Energy OverView May 7, 2012

ALERT: ELECTIONS ACROSS EUROPE THREATEN THE ZONE

Contract Month Last Change BIAS Comment
Crude Oil June     97.89     -.61 Lower Clear sentiment shift due to jobs data.
Natural Gas June     2.343      .065 Higher Support holding, bottom may be in place.
S&P 500 June    1356.75      -5.75 Neutral 1400 not seen holding.
EUR/USD June    1.3034    -.0055 Neutral Euro on last legs.

Macro View

French voters said au revoir to President Sarkozy, as expected. And seeing an opening, Greek voters pushed back against austerity throwing the tortious plans for their fiscal recovery into question. The euro quickly broke $1.30, but has recovered. Similarly, equity futures swooned, as did crude oil. Gold remained relatively steady, but is under $1650 an ounce. The early money line has not much changing, in regards to the euro zones fiscal plan. Politics being the universal the language, there is already a face saving plan emerging for the new French President and Angela Merkel. The strictures on budgets will remain (for Merkel) but there will be more use of the various rescue funds that have been under used (for Hollande). The net effect: not much. The breakdown in crude oil prices has been a long time coming. The Iran premium has dissipated. The next round of meetings occurs in two weeks’ time, and the sentiment could change in the turn of a phrase. For now, the disappointing US employment report and the emerging vulnerability of the euro and concomitant rise and the dollar disfavors commodities, and equities to a lesser degree.

Crude Oil Market

Oh, what a night! After an opening gap lower of .44 cents, the market proceeded to shed $3.15 off Friday’s settlement, and posted volume usually not seen until a few hours into the European session. The natural assumption would be that Friday’s anemic US employment situation, coupled with European electoral machinations, gave rise to enough uncertainty to spook participants out of the market or into short positions. About the same time that Hollande was high-fiving himself in the Place de la Bastille, the market was staging a dramatic turnaround that has retaken most of the night’s losses.
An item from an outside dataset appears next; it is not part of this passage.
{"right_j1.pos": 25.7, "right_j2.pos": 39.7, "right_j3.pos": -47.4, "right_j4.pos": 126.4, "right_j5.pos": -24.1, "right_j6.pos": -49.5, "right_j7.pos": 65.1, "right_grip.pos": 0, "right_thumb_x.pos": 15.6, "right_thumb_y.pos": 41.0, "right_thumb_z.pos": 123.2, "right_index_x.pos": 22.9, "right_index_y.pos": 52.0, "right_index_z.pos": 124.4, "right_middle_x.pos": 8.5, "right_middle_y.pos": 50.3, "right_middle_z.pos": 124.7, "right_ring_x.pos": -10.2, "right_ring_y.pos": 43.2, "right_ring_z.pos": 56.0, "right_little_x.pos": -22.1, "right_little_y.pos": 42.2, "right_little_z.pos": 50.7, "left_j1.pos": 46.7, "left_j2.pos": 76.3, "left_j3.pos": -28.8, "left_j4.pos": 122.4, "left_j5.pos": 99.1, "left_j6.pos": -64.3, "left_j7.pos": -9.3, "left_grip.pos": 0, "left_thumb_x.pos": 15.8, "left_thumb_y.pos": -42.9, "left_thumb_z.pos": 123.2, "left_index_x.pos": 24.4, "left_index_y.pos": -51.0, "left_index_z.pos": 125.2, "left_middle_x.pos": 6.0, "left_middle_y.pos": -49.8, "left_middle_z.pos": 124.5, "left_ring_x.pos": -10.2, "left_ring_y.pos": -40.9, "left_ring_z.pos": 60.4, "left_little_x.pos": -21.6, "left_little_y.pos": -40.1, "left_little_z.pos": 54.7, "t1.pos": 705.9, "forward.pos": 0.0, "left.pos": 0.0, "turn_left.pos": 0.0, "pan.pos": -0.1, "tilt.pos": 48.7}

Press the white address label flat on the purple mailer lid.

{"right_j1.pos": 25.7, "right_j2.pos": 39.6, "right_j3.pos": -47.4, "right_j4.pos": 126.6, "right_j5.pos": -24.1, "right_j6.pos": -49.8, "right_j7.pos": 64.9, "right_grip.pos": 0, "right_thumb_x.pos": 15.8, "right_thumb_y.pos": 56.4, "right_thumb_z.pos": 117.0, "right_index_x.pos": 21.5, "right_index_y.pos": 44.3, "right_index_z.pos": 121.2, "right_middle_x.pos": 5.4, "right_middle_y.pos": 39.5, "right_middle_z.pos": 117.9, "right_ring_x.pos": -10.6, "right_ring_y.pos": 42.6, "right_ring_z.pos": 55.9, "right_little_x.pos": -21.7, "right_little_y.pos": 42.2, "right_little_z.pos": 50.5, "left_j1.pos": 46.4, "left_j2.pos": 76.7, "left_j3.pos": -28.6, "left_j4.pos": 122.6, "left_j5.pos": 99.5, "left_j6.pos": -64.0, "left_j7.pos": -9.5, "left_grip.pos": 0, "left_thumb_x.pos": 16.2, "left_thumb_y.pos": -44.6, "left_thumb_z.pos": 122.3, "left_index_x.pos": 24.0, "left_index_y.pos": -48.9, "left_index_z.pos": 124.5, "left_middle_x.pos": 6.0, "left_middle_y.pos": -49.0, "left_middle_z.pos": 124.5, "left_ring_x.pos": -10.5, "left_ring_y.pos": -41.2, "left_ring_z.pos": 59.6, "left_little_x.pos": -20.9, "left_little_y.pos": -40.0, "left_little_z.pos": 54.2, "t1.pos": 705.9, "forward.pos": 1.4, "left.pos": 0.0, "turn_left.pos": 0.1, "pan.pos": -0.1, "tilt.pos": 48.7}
Certainly the drop was reflective of the uncertainty connected with the electoral results. Perhaps the subsequent buying expresses the hope that European economic policy will be more stimulative. Nevertheless it is bound to confound everyone. What is not in doubt is that hard won agreements holding the Union, and single currency together with chewing gum and baling wire are going to come apart. Possibly before the year is out as social and political disintegration proceeds apace.

Crude Oil Tech Talk

Wednesday and Thursday represent a clear repudiation of Tuesday’s rally. Last night’s $3.00 retreat is more of the same. Clearly, the move was overdone and recovery to within .15 cents of the session high by this morning shows the market still possesses considerable inherent strength. Support may be found at 92.75 which is the 50% retracement of the 74.95 to 100.55 move. A breach there may produce a steep decline to the 74.95 low from last year and possibly below. The way today is playing out there is a strong possibility that a new low and higher settlement could be produced which may, in turn, lead to a test of 106.43, the point from which this leg commenced. With prices so far under 13-day MA though, bias stays for lower.

Natural Gas Market

The tentative recovery off recent lows is not a function of a significant shift in the underlying fundamentals that drove prices lower. It is, rather a consequence of fuel switching by utilities to cheaper gas and some very early signs that production is being cut. Coal to gas switching becomes economically obviated once the market gets to 2.50, if coal remains static. Producers must announce more substantial cuts than they have so far. The ability of perception to carry a market is limited. Unless or until that actually occurs, the current move will continue to be viewed as only a correction. A smaller than expected injection of 28bcf found more shorts retiring and pressuring prices to 2.38 before falling back. Further upward momentum though, will be difficult with storage totals crowding 3Tcf. A helpful sign came from the Baker Hughes data, which showed a decrease of 7 rigs deployed to the Nat Gas sector. With this week’s decrease the total Nat Gas rig count is hovering at the lowest level since April of 2002.

 

Natural Gas Tech Talk

ResNatural gas’s rebound extended further to as high as 2.385 before turning sideways. It would not be unusual to see some consolidation here as the bounce off the lows seeks further confirmation from subsequent momentum or the lack thereof. A downside move should be contained by 2.15 minor support and bring another wave of buying. rise. Above 2.385 should extend the rebound from 1.902 to 2.742 resistance and above. Otherwise, extended selling that carries below that mark will turn bias back to the downside for retest of the 1.902 low. Another down trend extension could push to the 1999 low of 1.62.Resistance should begin to gather near Tuesday’s high of 2.385 and remains problematic. Still, the opportunities look to be more abundant on dips now than rallies. And until 2,15 is breached the bias stays for higher.